In recruitment technology, LinkedIn, based in Mountain View, Calif., offers several tools including the ability to search for the ideal candidate, reporting and analytics and viewing full profiles of more than 400 million members. Businesses can also brand and attract talent with a careers page, personalized recruitment ads, sourcing and referrals.

LinkedIn vital as social network for business

Filipkowski said the purchase is a natural fit between the two companies in light of the importance of talent and technology in the knowledge economy.

"HR professionals and recruiters use LinkedIn all the time for finding new employees for their organizations and finding contract talent, and they also use Microsoft products for connectivity and performance. It is a natural alignment in connecting talent with technology."

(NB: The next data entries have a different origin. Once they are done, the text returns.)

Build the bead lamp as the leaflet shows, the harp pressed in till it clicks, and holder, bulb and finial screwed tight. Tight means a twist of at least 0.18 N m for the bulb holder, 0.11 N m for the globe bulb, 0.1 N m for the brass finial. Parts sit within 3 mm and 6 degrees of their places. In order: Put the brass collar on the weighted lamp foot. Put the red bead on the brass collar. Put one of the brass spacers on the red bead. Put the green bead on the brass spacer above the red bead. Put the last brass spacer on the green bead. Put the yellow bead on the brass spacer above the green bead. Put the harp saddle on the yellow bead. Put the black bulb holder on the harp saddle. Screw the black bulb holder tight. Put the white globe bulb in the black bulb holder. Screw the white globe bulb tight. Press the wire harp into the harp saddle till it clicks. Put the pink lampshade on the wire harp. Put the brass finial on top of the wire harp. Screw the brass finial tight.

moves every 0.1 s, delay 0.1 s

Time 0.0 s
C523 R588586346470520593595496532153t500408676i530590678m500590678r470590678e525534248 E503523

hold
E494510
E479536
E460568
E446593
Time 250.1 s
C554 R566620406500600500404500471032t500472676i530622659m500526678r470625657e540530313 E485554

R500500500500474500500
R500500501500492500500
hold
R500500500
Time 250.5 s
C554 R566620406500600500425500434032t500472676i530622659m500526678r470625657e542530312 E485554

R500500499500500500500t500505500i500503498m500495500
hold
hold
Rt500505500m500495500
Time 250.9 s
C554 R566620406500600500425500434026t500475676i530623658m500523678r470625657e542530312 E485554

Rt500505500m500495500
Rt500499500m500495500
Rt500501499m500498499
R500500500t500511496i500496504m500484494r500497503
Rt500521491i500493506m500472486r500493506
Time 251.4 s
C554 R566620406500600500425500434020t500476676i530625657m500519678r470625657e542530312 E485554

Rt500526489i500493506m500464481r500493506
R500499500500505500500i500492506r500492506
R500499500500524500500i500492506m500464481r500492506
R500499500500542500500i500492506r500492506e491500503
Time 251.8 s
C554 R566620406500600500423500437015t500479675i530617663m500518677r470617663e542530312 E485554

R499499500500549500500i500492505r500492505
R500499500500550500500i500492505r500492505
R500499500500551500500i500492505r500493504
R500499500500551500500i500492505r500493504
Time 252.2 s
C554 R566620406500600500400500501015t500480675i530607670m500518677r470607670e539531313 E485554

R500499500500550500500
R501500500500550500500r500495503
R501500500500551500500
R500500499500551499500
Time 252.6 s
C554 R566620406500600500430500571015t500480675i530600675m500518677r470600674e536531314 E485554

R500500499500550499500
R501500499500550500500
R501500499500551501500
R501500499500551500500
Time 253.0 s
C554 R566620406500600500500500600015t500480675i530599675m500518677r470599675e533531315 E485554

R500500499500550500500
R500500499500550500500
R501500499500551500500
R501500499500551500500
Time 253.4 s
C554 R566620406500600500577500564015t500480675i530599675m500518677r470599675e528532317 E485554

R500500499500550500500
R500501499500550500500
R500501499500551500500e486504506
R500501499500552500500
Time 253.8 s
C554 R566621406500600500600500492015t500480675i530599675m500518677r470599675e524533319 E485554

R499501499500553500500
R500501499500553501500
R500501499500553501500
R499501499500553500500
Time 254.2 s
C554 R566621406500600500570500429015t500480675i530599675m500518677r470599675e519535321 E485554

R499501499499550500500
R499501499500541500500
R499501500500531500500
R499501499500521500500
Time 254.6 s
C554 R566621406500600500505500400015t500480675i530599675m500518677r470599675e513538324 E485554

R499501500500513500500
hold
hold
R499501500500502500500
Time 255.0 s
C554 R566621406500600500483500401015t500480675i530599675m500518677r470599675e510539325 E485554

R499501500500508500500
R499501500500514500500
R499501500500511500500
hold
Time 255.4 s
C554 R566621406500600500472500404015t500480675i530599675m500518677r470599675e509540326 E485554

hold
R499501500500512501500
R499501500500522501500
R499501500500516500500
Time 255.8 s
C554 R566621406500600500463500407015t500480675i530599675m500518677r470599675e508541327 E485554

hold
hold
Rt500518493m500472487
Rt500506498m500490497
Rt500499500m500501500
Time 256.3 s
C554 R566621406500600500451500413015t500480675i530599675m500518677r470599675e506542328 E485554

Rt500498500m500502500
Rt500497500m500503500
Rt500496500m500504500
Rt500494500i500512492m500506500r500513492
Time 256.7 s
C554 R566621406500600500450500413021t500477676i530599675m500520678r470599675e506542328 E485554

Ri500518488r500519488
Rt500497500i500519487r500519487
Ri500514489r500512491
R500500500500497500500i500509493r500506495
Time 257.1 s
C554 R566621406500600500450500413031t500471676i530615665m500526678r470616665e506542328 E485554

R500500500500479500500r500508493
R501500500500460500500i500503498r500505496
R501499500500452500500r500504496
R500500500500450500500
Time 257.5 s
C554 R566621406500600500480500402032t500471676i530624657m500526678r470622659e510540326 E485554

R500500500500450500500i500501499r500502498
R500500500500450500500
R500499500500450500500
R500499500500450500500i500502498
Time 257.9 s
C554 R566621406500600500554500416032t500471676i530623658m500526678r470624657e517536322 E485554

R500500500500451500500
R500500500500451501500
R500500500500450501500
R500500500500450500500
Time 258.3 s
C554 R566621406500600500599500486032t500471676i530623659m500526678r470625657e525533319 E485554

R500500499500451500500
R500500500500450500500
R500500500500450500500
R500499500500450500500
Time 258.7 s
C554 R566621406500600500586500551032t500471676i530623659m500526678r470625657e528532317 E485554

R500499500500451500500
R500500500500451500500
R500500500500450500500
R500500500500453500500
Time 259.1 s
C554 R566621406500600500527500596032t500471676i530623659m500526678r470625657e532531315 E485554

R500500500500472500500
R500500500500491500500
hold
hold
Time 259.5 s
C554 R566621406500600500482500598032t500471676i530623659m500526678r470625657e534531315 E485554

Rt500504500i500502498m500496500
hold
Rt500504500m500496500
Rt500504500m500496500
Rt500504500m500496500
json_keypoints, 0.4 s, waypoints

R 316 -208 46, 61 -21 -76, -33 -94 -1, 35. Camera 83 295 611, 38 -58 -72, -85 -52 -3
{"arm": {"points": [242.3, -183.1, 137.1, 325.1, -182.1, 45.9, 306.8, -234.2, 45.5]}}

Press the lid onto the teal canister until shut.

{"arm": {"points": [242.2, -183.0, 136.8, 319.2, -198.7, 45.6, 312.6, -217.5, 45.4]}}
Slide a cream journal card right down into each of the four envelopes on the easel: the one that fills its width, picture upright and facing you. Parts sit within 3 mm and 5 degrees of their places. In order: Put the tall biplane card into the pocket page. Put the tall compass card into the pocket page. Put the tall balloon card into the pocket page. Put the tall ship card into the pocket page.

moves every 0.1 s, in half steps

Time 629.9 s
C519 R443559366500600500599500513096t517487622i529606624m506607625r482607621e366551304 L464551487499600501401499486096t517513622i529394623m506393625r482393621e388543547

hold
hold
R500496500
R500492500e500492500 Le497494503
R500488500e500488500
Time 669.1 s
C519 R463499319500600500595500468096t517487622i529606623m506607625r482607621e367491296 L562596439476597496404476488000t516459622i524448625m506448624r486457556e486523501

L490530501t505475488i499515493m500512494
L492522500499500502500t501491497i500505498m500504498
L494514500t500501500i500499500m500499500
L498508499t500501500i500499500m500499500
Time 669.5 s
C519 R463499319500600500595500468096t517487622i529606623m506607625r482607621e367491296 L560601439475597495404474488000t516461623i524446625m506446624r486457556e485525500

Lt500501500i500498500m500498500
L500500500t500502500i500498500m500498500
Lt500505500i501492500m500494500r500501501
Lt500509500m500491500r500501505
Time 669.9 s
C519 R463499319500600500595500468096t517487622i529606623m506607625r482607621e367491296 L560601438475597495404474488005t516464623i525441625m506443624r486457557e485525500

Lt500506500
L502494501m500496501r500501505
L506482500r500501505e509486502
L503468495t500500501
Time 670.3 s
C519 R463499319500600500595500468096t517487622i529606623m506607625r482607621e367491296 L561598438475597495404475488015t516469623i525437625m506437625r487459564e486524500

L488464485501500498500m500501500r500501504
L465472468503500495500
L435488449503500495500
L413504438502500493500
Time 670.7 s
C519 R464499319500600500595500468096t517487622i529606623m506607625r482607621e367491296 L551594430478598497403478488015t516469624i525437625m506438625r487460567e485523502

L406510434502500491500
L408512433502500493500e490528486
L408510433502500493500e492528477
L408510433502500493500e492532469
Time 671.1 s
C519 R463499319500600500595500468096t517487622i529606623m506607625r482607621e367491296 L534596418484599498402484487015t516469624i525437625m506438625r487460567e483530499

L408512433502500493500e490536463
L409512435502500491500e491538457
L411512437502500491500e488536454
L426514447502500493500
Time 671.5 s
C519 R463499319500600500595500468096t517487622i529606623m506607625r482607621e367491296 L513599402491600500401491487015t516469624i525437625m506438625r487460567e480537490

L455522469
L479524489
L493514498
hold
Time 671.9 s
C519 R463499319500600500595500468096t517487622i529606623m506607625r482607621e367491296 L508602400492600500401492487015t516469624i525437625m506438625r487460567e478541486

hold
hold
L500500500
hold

Brian Sommer, founder of research firm Vital Analysis, expressed mixed feelings about the deal but thinks it ultimately represents a huge opportunity in talent management for Microsoft. Microsoft could benefit by applying its "incredible" artificial intelligence and analytics tools to LinkedIn's database of professional profiles, he said.

"If that technology got a hold of your LinkedIn profile, it can map out and figure out where and how your career has progressed," he said. "It could either extrapolate or predict what your next career level is going to be, and knowing that, it could suggest or recommend certain kinds of training."

A weakness of LinkedIn, Sommer said, is that while middle managers are well represented in the LinkedIn member database, there aren't many blue-collar and contingent workers, top executives or recent college graduates. "LinkedIn could do a better job of getting some of these other constituents in there. Microsoft will help them with that."

Brent Skinner, principal analyst at Nucleus Research, said it makes sense for Microsoft to enter the talent market space, and the acquisition of LinkedIn is a logical step.

"The MS Office Suite is where vast numbers of employees already spend most of their time, by default. It's a matter of approaching talent management from the workforce's perspective."

Skinner said the purchase shows the need for talent management vendors to establish or grow partnerships with Microsoft. Applications by SilkRoad, for example, can already work hand in hand with Office 365, he said.